In principle, programming language does not need to be based on natural language at all. The notorious example is APL, which uses symbols for everything. Agda programmers also tends to use lots of mathematical symbols. It works because they are very familiar with those symbols. An interesting question is if an experienced programmer who does not know Japanese could understand a Haku program; or if not, what the minimal changes would be to make it understandable.

To allow to investigate that question, the Scheme and Raku emitters for Haku supports (limited) transliteration to Romaji. And there is also Roku, but more about that later ...

Parsing

Japanese does not use spaces. So how do we tokenise a string of Japanese?

  • There are three writing systems: katakana (angular), hiragana (squigly) and kanji (complicated).
  • Katakan is used in a similar way as italics
  • Nouns, verb, adjectives and adverbs normally start with a kanji
  • Hiragana is used for verb/adjective/adverb endings and "particles", small words or suffixes that help identify the words in a sentence.
  • A verb/adjective/adverb can't end with a hiragana character that represents a particle.

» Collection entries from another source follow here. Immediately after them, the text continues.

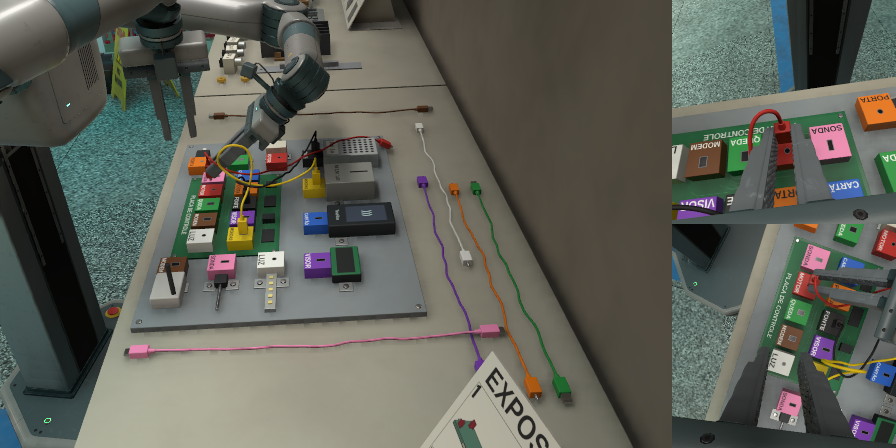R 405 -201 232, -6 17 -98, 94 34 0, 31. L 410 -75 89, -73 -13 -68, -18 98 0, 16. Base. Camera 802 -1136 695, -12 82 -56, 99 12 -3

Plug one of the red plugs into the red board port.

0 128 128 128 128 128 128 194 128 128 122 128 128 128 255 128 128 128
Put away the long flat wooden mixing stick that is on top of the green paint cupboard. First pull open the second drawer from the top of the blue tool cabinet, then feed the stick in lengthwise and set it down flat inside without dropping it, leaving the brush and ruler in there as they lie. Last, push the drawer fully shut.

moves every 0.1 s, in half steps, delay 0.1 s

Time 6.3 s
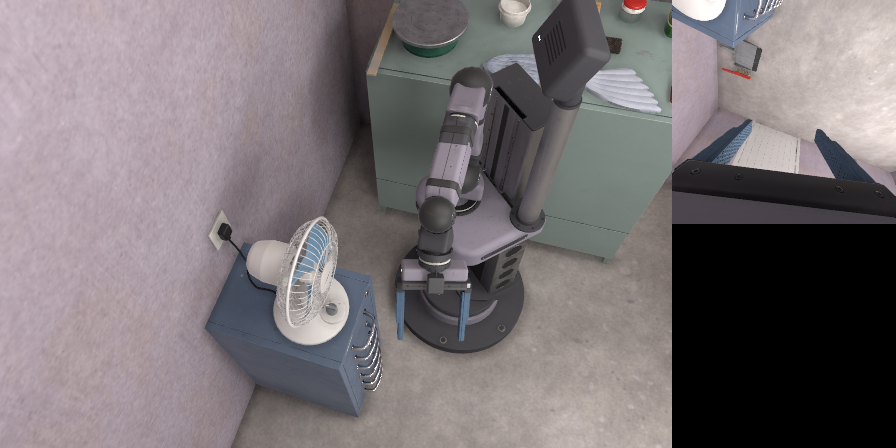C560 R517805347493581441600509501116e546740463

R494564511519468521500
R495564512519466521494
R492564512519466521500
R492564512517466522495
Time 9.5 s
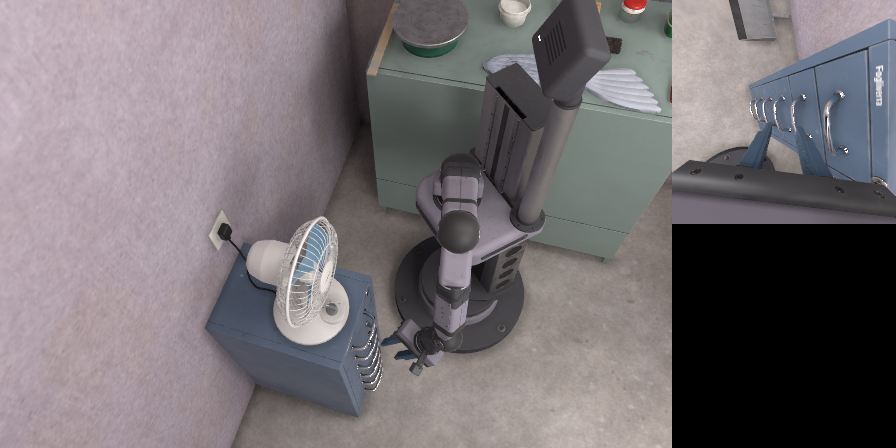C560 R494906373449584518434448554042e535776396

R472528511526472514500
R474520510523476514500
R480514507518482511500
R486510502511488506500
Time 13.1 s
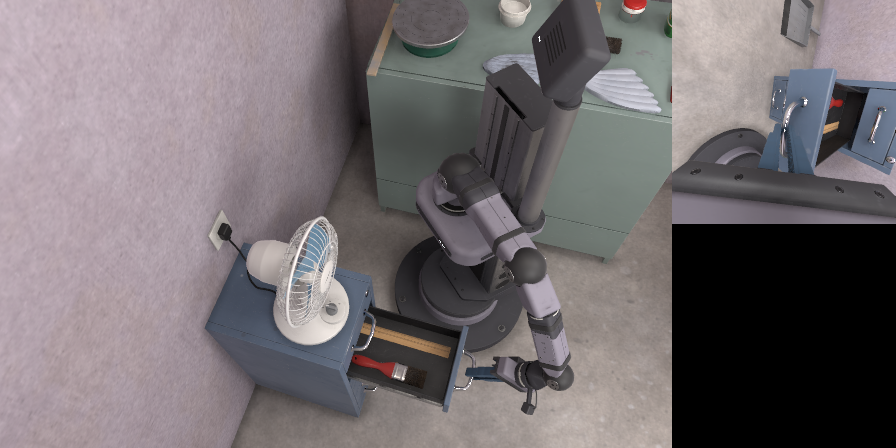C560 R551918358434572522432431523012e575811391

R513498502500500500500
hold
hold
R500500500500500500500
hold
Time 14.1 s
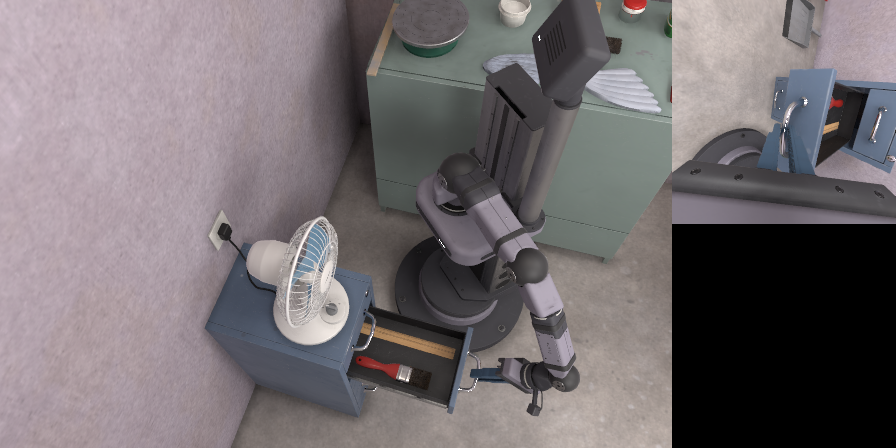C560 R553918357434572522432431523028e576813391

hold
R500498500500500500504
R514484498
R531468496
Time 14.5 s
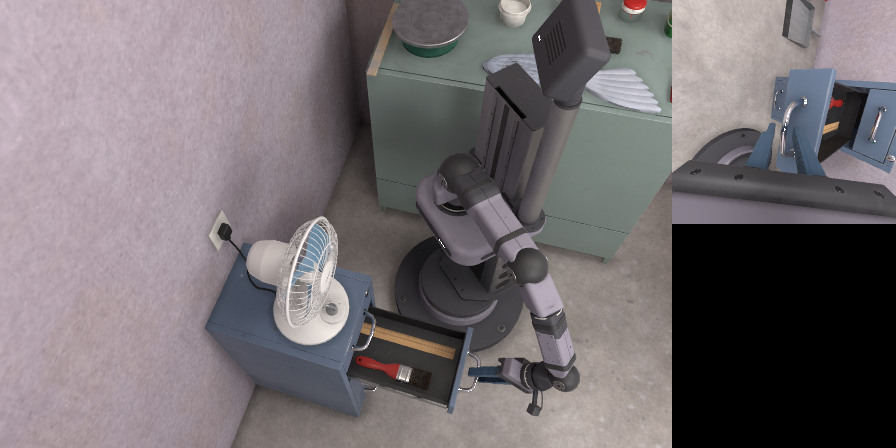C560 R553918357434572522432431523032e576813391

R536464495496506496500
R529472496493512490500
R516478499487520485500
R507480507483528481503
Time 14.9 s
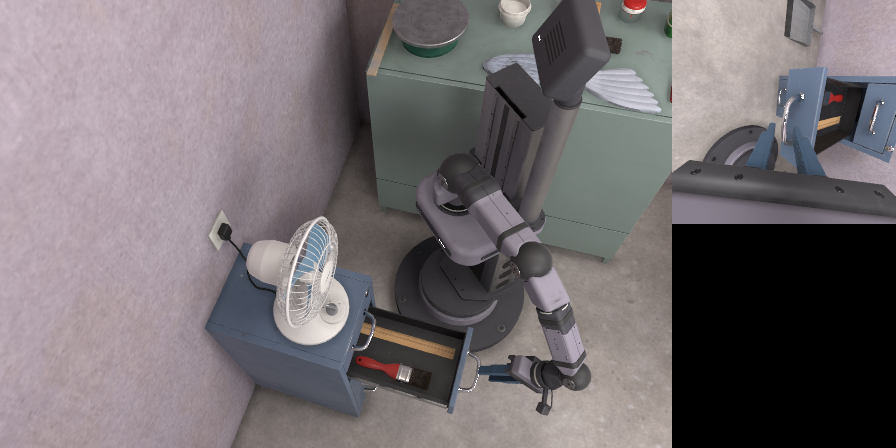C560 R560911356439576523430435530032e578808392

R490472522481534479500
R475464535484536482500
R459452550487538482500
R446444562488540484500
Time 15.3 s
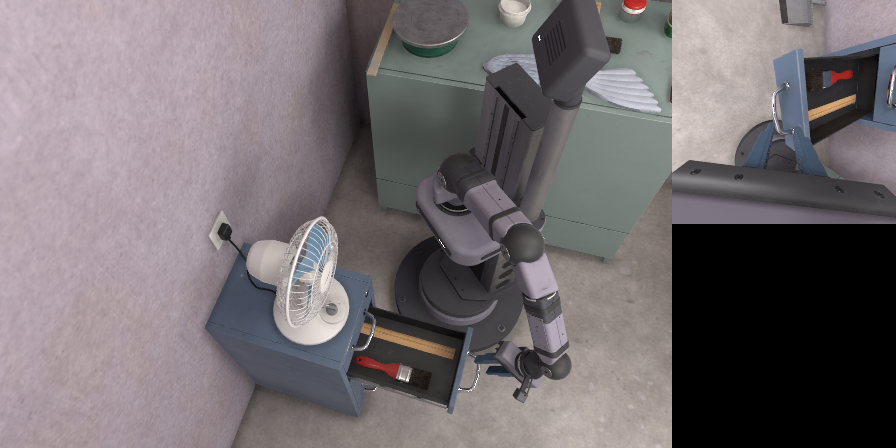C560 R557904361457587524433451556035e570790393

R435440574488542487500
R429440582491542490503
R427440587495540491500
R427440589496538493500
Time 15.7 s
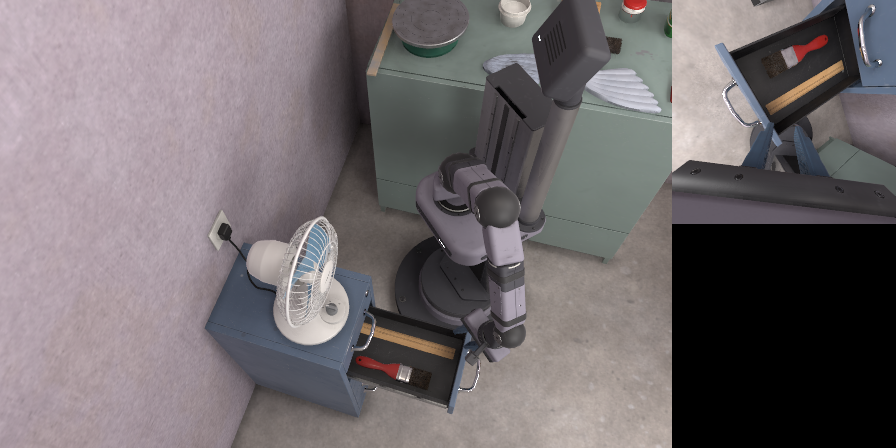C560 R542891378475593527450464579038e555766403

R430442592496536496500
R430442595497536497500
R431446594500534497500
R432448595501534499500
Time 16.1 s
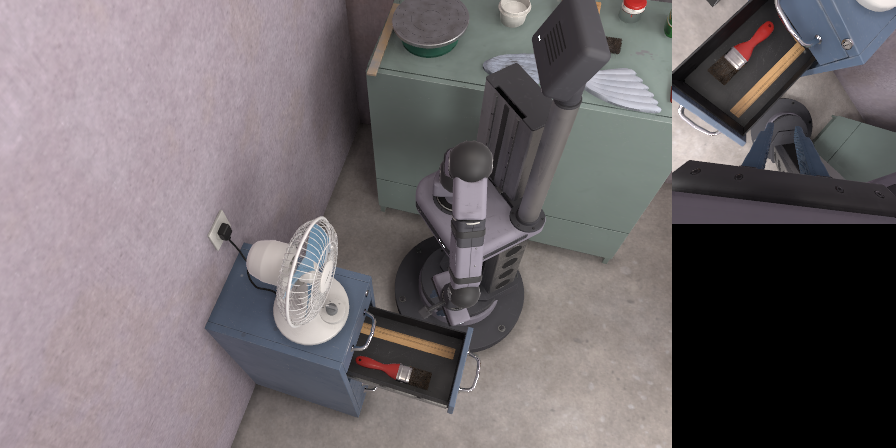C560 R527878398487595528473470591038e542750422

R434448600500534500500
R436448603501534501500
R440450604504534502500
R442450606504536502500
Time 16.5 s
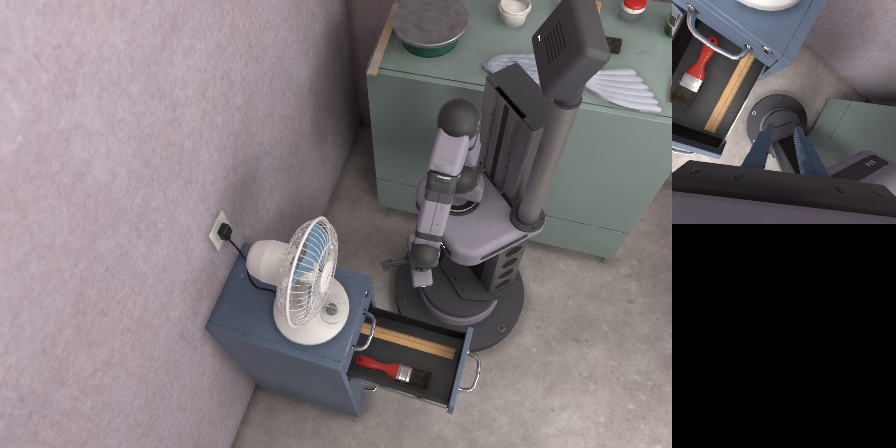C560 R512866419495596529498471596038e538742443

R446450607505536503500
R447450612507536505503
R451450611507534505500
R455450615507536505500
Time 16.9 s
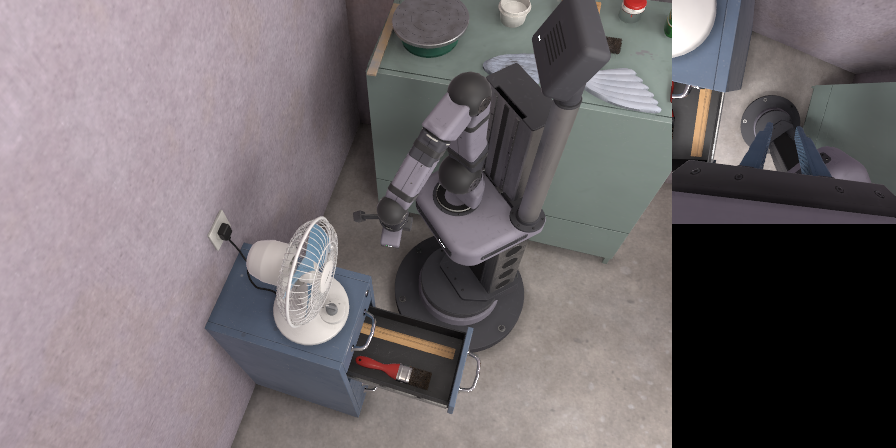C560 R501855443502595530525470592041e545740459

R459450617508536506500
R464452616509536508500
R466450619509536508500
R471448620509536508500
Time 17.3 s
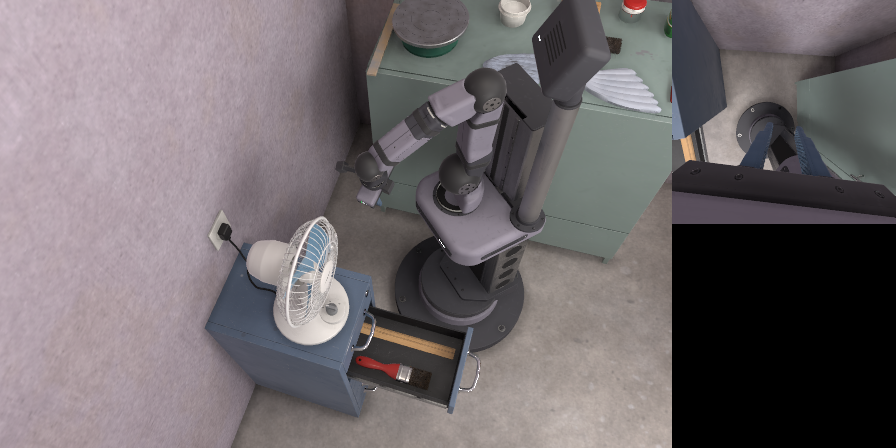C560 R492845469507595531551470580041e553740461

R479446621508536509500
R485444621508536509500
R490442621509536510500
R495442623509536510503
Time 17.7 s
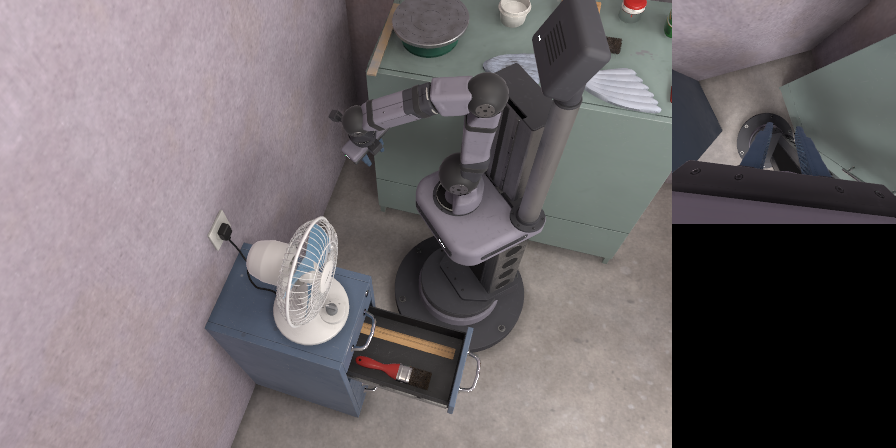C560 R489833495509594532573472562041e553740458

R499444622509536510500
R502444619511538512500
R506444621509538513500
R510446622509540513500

So we have some simple tokenisation rules:

  • a sequence of katakana
  • a kanji followed by more kanji or hiragana that do not represent particles
  • hiragana that represent particles

Where that fails, we can introduce parentheses. In practice, only specific adverbs and adjectives are used in Haku. For example:

ラムダ|は|或|エクス|で|エクス|掛ける|エクス|です

ラムダ: katakana word
は: particle
或: pre-noun adjective
エクス: katakana word
で: particle
エクス: katakana word
掛ける: verb
エクス: katakana word 
です: verb (copula)

Implementation

Haku is implemented in Raku, a gradually-typed multi-paradigm language.
The parser uses Raku’s Grammars. It is a recursive descent, longest token match parser. The parser populates an AST using Haku’s Actions. The AST is an algebraic datatype implemented using Haku’s Parameterized Roles. The emitter generates Raku code which is executed via dynamic module loading. Currently all type checking is delegated to Raku.

About the name

I call it 'haku' because I like the sound of it, and also because that word can be written in many ways and mean many things in Japanese. I was definitely thinking about Haku from Spirited Away. Also, I like the resemblance with Raku, the implementation language. I would write it 珀 (amber) or 魄 (soul, spirit).